Today was a really productive day for me today. I spoke to Prof. Medero today about my musing over the past week, and I have gathered some key insights. Two days ago, I was thinking about two questions. And I think I have the answer to my first question.
My first question was what reading audience I wanted to focus my simplifications on. And I have now decided that I want to focus on adapting simplifications for second-language English learners. One reason for doing this is because Prof. Medero mentioned that they were one of the (abundant) populations to most easily get data for. Also, second-language English learners, to my current knowledge, have not been specifically targeted as an audience for text simplification systems. And finally, I have familial ties to second-language English learners (my parents), and I feel deep conviction to advance the state of research for the sake of anyone in their shoes.
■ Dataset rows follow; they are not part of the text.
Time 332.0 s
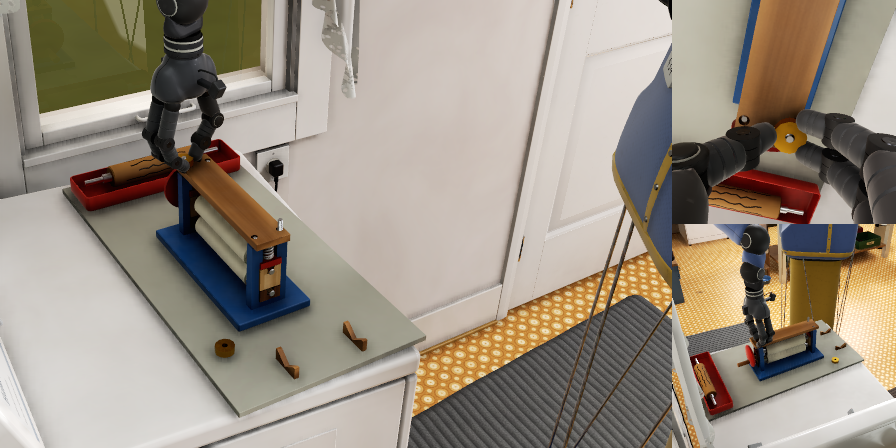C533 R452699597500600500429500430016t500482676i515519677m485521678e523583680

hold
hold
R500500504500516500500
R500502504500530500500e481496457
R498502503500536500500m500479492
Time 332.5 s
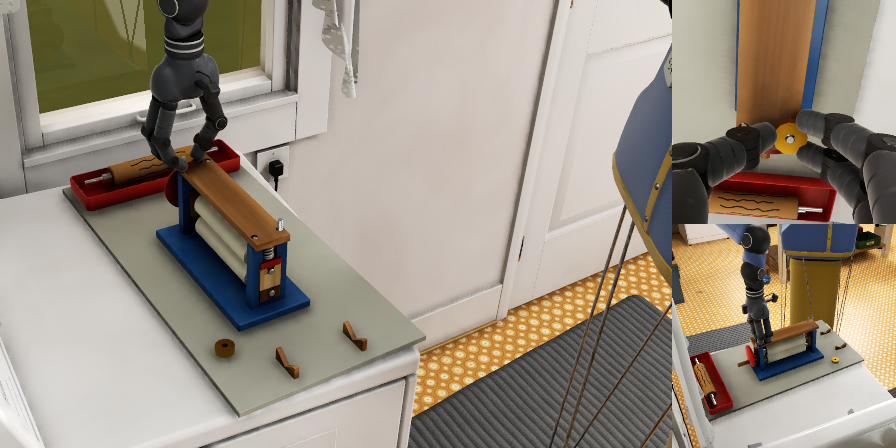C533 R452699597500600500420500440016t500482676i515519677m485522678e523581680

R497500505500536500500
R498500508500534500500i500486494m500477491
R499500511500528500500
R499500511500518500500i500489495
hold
With that figured out, my task now becomes: how can we best simplify text for this population of people? How can we make it adaptive to how much English each person has learned? These are the questions that my research efforts will now focus on. One avenue that I see myself exploring is:
- Figuring out the patterns that are used to simplify text for this population (e.g., sentence splits, fewer parts of speech, etc.). I can do this by examining text written by this population to see what constructs are uncommon (compared to a typical English corpus) and thus difficult for this population. I can also do this by examining the findings in other papers. Petersen and Ostendorf have an excellent article about this here.
- Creating a classifier that predicts if text is complex enough to need to be simplified in some way.
- Performing the simplifications, using statistical machine translation.
I realize that’s a lot to do in 9 weeks (especially step 3). But is one path I see to getting what I want.